A CBF recebeu um "não'' da International Board ao seu pedido para utilizar vídeos como recurso de ajuda ao árbitro, mas não pretende desistir tão facilmente.  A entidade montou um grupo de trabalho, comandado pelo diretor do departamento de arbitragem, Sérgio Correa, que vai continuar trabalhando na busca de material e exemplos que convençam a Board - órgão responsável pela regulamentação das regras do futebol - a permitir o uso do vídeo-árbitro em caráter experimental já no próximo Campeonato Brasileiro.

A negativa da Board foi comunicada oficialmente ao presidente da CBF, Marco Polo Del Nero, pelo secretário-geral do órgão, Lukas Brud. Porém, na própria correspondência enviada ao presidente, ele encoraja que os estudos continuem. "Lemos a sua proposta com grande interesse, já que ela aborda todos os aspectos relacionados e pertinentes a este assunto e a sua proposta é extremamente bem elaborada", disse.
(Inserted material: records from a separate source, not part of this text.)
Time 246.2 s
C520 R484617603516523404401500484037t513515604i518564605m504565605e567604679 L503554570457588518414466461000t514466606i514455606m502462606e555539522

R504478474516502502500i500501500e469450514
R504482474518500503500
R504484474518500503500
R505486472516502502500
O teor da mensagem do secretário-geral foi entendido pela CBF como um sinal de que ainda pode ter esperança - Brud também informou que discussões sobre o tema estão ocorrendo na International Board e que se no futuro o vídeo-árbitro vier a ser testado a CBF será convidada a participar da experiência. Por isso, vai aprofundar os estudos para que sejam apresentados na próxima reunião do órgão, marcada para 26 de novembro em Cardiff, País de Gales.
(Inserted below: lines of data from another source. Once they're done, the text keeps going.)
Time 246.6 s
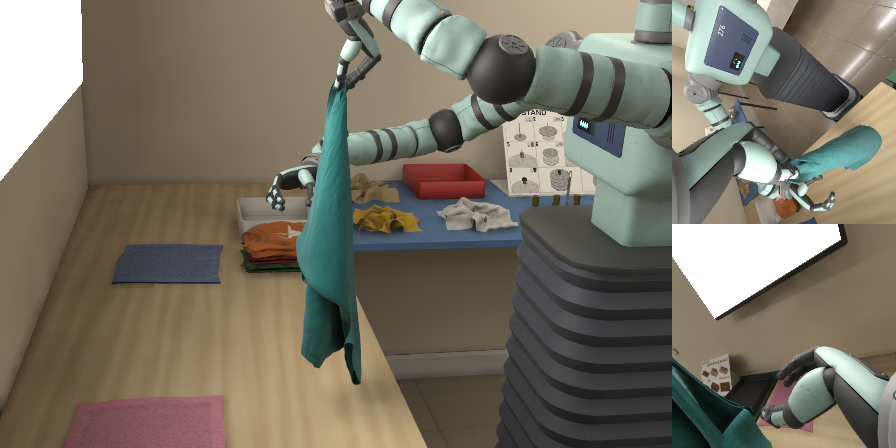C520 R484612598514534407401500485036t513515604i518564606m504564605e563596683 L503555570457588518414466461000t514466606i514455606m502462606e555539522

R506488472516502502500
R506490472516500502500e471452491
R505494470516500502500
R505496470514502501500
Nessa ocasião, a ideia da CBF será defendida pelo responsável pelo programa de introdução da tecnologia nos torneios brasileiros, Manoel Serapião Filho. A International Board, então, decidirá se autoriza ou não a adoção do recurso em caráter experimental.  Se o projeto for aprovado em primeira instância em 26 de novembro, terá ainda que ser chancelado na Reunião Anual Geral, em 5 de março de 2016.

Inicialmente, a CBF enviou sua solicitação para utilizar imagens para auxiliar os árbitros à Fifa, que repassou ao pleito à Board. A intenção da entidade é recorrer ao vídeo-árbitro nas seguintes situações: dúvida se a bola entrou ou não no gol; saídas da bola pela linha de meta, quando na mesma jogada ou contexto for marcado gol ou pênalti; definição do local de tiros livres diretos, ocorridos nos limites da grande área, para definir se houve ou não pênalti; gols e pênaltis marcados, possibilitados e evitados em razão de erro em lances de faltas claras/indiscutíveis, não vistas ou marcadas de modo claramente equivocado; impedimentos por interferência no jogo, caso na mesma jogada haja gol ou pênalti; e jogo brusco grave ou agressão física (conduta violenta) indiscutíveis não vistos ou mal decididos pela arbitragem.